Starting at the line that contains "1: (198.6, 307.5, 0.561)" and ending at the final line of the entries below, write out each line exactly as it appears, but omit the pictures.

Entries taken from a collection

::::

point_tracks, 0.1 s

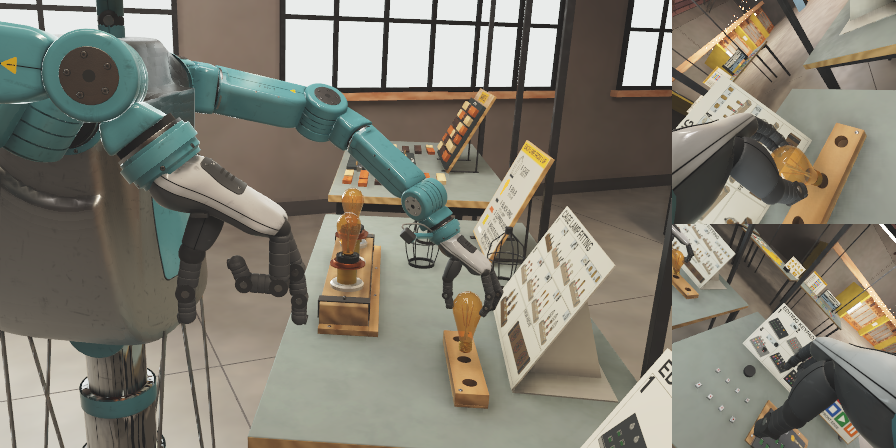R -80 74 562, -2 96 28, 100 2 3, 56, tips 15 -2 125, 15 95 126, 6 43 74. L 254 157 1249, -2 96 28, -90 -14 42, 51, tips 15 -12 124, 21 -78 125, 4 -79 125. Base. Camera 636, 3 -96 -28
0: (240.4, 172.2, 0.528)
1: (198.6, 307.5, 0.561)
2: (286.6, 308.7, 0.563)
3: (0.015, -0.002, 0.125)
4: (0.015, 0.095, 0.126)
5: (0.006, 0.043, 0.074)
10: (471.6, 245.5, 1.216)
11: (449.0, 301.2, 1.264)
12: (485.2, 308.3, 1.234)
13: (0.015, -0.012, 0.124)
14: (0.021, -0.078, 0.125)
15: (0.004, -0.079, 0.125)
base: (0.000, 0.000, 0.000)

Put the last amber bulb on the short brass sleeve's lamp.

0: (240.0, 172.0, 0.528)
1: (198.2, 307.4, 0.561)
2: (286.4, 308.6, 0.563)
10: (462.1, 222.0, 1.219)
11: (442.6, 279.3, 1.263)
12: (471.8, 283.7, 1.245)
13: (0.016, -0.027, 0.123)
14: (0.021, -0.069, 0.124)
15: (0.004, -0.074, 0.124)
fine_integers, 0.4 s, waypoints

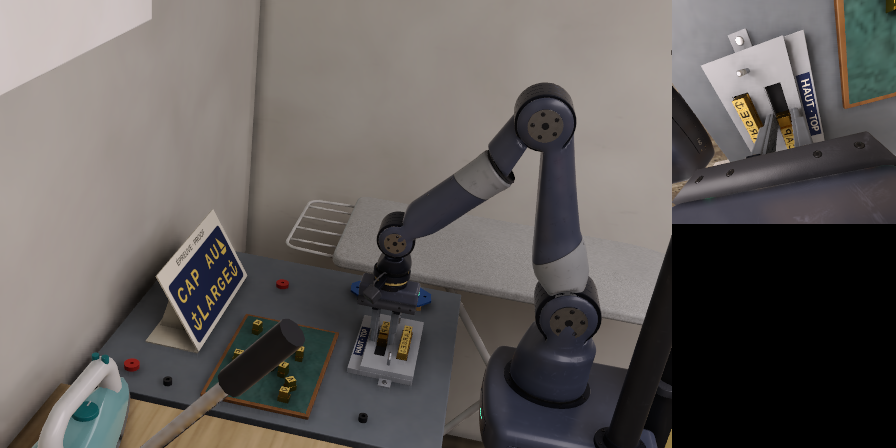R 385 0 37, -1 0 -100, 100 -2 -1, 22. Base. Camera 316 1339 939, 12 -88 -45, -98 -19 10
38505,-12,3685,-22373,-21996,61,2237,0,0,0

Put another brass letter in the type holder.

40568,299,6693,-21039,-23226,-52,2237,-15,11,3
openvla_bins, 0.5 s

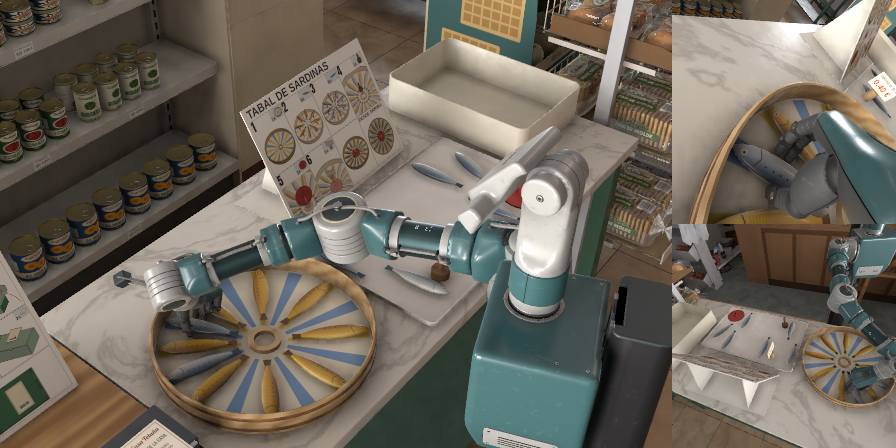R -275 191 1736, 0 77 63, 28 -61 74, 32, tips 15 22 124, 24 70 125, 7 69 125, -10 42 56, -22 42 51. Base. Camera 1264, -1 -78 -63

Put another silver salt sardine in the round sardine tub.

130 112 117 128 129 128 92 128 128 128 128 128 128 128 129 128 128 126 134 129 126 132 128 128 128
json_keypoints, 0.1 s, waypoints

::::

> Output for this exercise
1: (198.6, 307.5, 0.561)
2: (286.6, 308.7, 0.563)
3: (0.015, -0.002, 0.125)
4: (0.015, 0.095, 0.126)
5: (0.006, 0.043, 0.074)
10: (471.6, 245.5, 1.216)
11: (449.0, 301.2, 1.264)
12: (485.2, 308.3, 1.234)
13: (0.015, -0.012, 0.124)
14: (0.021, -0.078, 0.125)
15: (0.004, -0.079, 0.125)
base: (0.000, 0.000, 0.000)

Put the last amber bulb on the short brass sleeve's lamp.

0: (240.0, 172.0, 0.528)
1: (198.2, 307.4, 0.561)
2: (286.4, 308.6, 0.563)
10: (462.1, 222.0, 1.219)
11: (442.6, 279.3, 1.263)
12: (471.8, 283.7, 1.245)
13: (0.016, -0.027, 0.123)
14: (0.021, -0.069, 0.124)
15: (0.004, -0.074, 0.124)
fine_integers, 0.4 s, waypoints

R 385 0 37, -1 0 -100, 100 -2 -1, 22. Base. Camera 316 1339 939, 12 -88 -45, -98 -19 10
38505,-12,3685,-22373,-21996,61,2237,0,0,0

Put another brass letter in the type holder.

40568,299,6693,-21039,-23226,-52,2237,-15,11,3
openvla_bins, 0.5 s

R -275 191 1736, 0 77 63, 28 -61 74, 32, tips 15 22 124, 24 70 125, 7 69 125, -10 42 56, -22 42 51. Base. Camera 1264, -1 -78 -63

Put another silver salt sardine in the round sardine tub.

130 112 117 128 129 128 92 128 128 128 128 128 128 128 129 128 128 126 134 129 126 132 128 128 128
json_keypoints, 0.1 s, waypoints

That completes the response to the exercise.